Ellie swirled up to meet Jack’s spirit, and they streamed into the light.
Together.
* * *
Axe in hand, Masara whirled at the sound of Walker’s howl of agony as Jack and Ellie died. The werewolf’s rat-red eyes went wide and round with pain, h
is malformed face contorted. Duncan cleared five feet in one leap, swinging his axe up and around in a backhanded diagonal chop that cleaved into the werewolf’s chest. And lodged there.
Walker gasped, his tone desperate, “I’m free! Oh, thank God! Take my head before he regains control or he’ll…” He jerked backward, tearing the blade from Duncan’s hands and whirled to flee, only to topple to his hands and knees as if something had tripped him. “For God’s sake, do it!” It was a howl of anguish and rage.
Masara tossed her axe to Duncan, who caught it and brought it down in one smooth, fast strike. The werewolf’s head hit the ground and rolled in an arc of bright blood. His body collapsed.
“Jesus Christ!” Duncan stared down at the severed head, his expression sickened. “Did he say he was possessed?”

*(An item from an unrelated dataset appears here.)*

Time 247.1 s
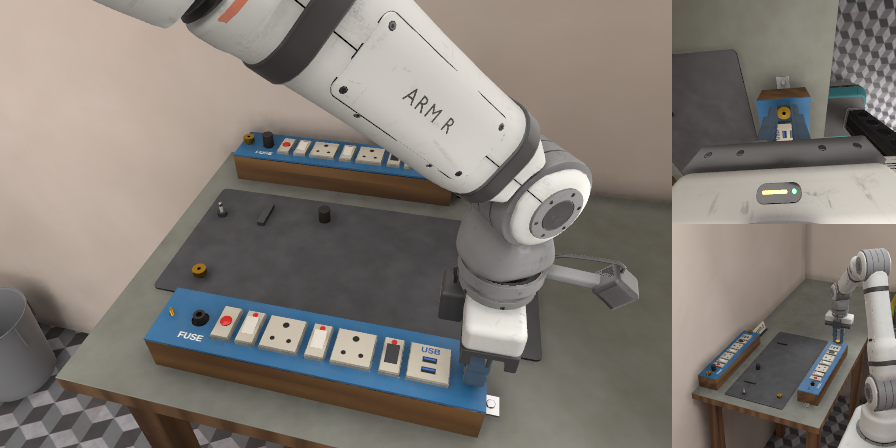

“Wait,” she snapped. “Let me make sure they’re actually dead.” Masara sent a wave of magic dancing over the three bodies. There was none of the hum of magical energy she associated with werewolves. “I don’t sense any life force.” She blew out a breath, wincing as she looked down at the cop’s body. “God, Walker, I’m so sorry.” Guilt rose, choking her. She remembered the big werewolf’s dedication, his compassion for the jogger, his sense of duty toward his people. He’d deserved so much better.
Duncan blew out a breath and moved to join her, the axe in his hand. “Even if you’d known they’d been possessed by something, what could you have done? They’re still immune to magic.”
“Yes, they are,” Masara said, thinking out loud. “If it was the Fomorians, how did they do it? And where did the rats fit in?”
“What the hell happened before I got here?”
She described Walker’s arrival, and his request she let him in. “His voice sounded a little… off, but I thought he was just tired. Lord knows I am.” Her body felt impossibly heavy in what was left of her armor. With a gesture, she banished her helmet and dragged in deep lungfuls of air. “Jack and Ellie must have ambushed him somewhere. Probably at his home, since they all knew each other.”